Ele também citou a dificuldade de se dialogar com as instâncias burocráticas da universidade, ao lembrar que a Comissão de Mobilização chegou a elaborar um formulário próprio para receber as inscrições dos pais que queriam colocar seus filhos nas creches, na tentativa de desenvolver “um processo autônomo de seleção”: “houve um plano de contingência, provando por ‘a mais b’ que cabiam crianças nas creches; ainda assim não foram recebidas novas crianças”.
 
Para Pessin, as creches já vem “murchando há alguns anos”, e o número de vagas, que vinha caindo “paulatinamente”, agora cai numa razão suficiente para, "daqui a três anos, as creches estarem extintas”. Na sua avaliação, o corte é injustificável: “Ainda que a Reitoria e todos os burocratas consigam provar que é preciso cortar custos e que é completamente impossível manter o grau de investimento na universidade, o último lugar que teriam direito de cortar seria o direito das crianças”.
 

Decréscimo

 
Ramiro Malaquias, professor da Creche e Pré-Escola Oeste, aponta que a criação das creches da USP só ocorreu por reivindicação das mães que trabalhavam ou estudavam na universidade.

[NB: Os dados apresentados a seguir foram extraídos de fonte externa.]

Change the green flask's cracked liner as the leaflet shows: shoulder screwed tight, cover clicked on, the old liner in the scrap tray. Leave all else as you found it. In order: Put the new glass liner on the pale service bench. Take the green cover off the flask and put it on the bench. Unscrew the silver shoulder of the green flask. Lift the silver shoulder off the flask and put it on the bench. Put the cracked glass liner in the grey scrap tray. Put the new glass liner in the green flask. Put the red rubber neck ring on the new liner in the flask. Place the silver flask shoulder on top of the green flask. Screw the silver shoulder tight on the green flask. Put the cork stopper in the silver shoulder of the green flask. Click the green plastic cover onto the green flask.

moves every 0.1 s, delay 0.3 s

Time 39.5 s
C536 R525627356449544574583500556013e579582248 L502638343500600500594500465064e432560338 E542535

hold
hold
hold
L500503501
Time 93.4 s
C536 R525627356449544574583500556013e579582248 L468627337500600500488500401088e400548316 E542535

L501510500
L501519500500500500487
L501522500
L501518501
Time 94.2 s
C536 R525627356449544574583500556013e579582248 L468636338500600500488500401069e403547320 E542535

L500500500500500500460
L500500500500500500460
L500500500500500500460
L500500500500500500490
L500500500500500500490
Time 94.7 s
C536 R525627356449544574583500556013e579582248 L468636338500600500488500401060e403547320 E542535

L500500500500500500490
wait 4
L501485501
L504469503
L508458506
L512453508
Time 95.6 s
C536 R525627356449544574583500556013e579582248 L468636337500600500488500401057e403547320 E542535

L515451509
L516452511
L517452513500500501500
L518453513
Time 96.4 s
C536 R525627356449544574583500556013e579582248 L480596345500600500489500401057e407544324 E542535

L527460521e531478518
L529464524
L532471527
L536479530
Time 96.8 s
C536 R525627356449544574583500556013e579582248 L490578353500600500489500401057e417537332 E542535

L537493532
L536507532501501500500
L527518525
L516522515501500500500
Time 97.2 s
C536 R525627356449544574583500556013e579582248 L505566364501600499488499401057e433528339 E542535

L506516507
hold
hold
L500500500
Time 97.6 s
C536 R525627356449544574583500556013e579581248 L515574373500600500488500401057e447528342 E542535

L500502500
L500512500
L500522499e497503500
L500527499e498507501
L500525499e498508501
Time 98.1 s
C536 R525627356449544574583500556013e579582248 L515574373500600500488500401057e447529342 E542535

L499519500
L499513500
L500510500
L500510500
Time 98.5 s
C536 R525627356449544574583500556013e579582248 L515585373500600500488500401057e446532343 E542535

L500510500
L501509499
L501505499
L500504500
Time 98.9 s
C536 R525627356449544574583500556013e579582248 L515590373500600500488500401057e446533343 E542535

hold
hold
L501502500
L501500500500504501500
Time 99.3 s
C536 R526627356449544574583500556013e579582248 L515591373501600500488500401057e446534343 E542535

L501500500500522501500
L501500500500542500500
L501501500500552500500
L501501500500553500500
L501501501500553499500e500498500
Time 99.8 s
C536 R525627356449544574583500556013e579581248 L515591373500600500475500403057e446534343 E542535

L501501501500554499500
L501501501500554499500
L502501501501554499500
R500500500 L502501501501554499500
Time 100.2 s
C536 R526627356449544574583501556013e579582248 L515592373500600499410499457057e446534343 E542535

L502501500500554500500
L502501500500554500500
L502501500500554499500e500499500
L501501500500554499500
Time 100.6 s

Ao longo de 2015, a Comissão de Mobilização estudou os anuários estatísticos da USP nos últimos cinco anos: concluiu que, dos números apresentados pelo Reitor para alegar os “altos custos” das creches, cerca de 90% referem-se à folha de pagamento; e que a verba para manutenção e funcionamento das creches vem, na verdade, decrescendo: “No estudo consta a verba para as creches como R$ 1,8 milhão. Para 2015 o valor está em R$ 1,3 milhão. Então, pela primeira vez, nos últimos cinco anos, vemos um orçamento destinado às creches menor do que havia sido até então”.
 
Malaquias também apontou que uma das lutas de defesa pelas creches é pelo “reconhecimento da função de professora e professor”, referindo-se à Lei 1.202, sancionada em 2013, e que eleva os técnicos de apoio educacional ao cargo de Professor de Educação Infantil. No entanto, a Reitoria recusa-se a cumprir a lei e, como técnicos, os profissionais das creches com especialização, mestrado ou doutorado na área, ficam sem seus direitos garantidos, exercendo funções diversas das suas originais. 
 
O professor informou que o chefe de gabinete do Reitor, Osvaldo Nakao, marcou uma reunião para discutir o assunto no dia 23/12, dois anos depois de a lei ter sido sancionada. “Na demora do cumprimento da lei, qual não foi nossa surpresa ao recebermos a notícia de que o Nakao vai nos receber no último dia de funcionamento da universidade”, disse Malaquias. “Essa é a forma como eles tratam esse tipo de assunto: a falta de resposta, a ausência de vontade de diálogo e a preguiça de ouvir a outra parte”.